我认为,东山先生的人生不能仅仅有他的爱情。他是一个活生生的人,他有他的创作、思想,在不被人理解时他会烦躁、不安,他懂得取舍,却又胆怯羞赧。奇怪的是,尽管有太多的情感交织在他身上,也并不让人感到庸俗,相反,他是那么特别——他用西洋画的手法描绘东方的山水,在他的笔下,每一棵树木都有它的灵魂,每一朵花开都有他的深意,于是,那沟壑深谷中跳跃着的就不再是泉水,而是他的心境,那样轻松自在地随杨花潇潇然向东流去。
在我的理念里,东山先生始终是孤独的。他于这红尘烦扰显得那样格格不入,他不安于名誉,不沦于得失,像是披蓑戴笠的侠士,在茫茫大雪中固执向前走着——身后,是雪地上深深浅浅的脚印,前方,依旧大雪纷飞。
《光昏》代表他的童年时代,也代表他思想的尚不纯熟状态,这时候他富于幻想,过于天真,不懂妥协,因此与父亲闹过很多矛盾。这时候他的画作才刚开始萌芽,就像是光昏,还不至于大放异彩,只是给人一种活力,朝气蓬勃的状态,就像孩童,最美好的青春。
从《宵樱》开始,他的画作变得宁静、趋于缓和。画面中出现的不再是夺人眼球的暖色调,而是几色清冷的冷色。创作这幅画的时候,先生在画坛不算成功,郁郁不得志的心情就像宵樱,给人一种凄凉 愁苦的感觉,连画面中稍微亮色的粉也像被月光染过似的,颇为皎洁。是怎样的男人会注意到宵夜时刻的樱花?我不禁想起川端康成那句“凌晨四点,看海棠花未眠”,有如此雅兴的人,一定都很热爱艺术。
《白桦》一幅,是最具神秘色彩的。

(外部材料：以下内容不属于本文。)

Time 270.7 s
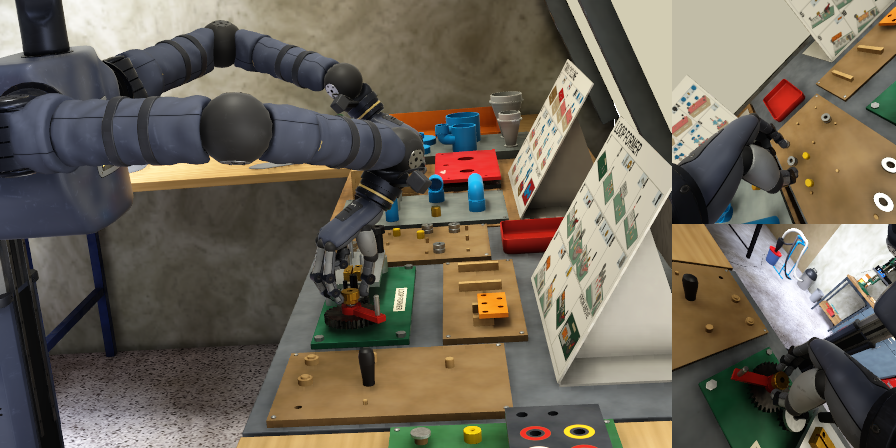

当人们从未完稿中发现它时,它显得是那样褶皱暗淡。但小路尽头那个极浅极淡的影子,却引起了人们对东山先生富良野白桦林之恋的猜想,一时间它又格外朦胧神秘。文章中的白桦一章,是我对这幅画背后故事的大胆揣测,那篇颇动人的《爱与忧伤》把两人最后的结局写得过于清晰,以至于不太容易表现出那种委婉朦胧的意境,所以我多用留白,给人回味的空间可以自行想象,希望可以把结局处理好。
《树林》代表着各个方面的成熟,无论是年龄、精神还有思想,都在此时达到了它应有的高度。漫山遍野的大雪是足以覆盖一切黑暗的纯洁,而东山先生最后的解脱也在这苍茫的大雪中,他目光冷峻,步履稳健。在这样一场大雪里,他走向远方,去赴人生的归宿。
“不如,归去。”是他显示人生中颇为无奈的一句感叹,也是他浪漫主义思维中不可动摇的精神支柱。
如果,千百年后,有人能有幸覆上他在雪地里的每一个脚印,请抬头问一问天空,那漫天飞舞的雪花,是不是他在人生旅途中一路落下的,晶莹的眼泪。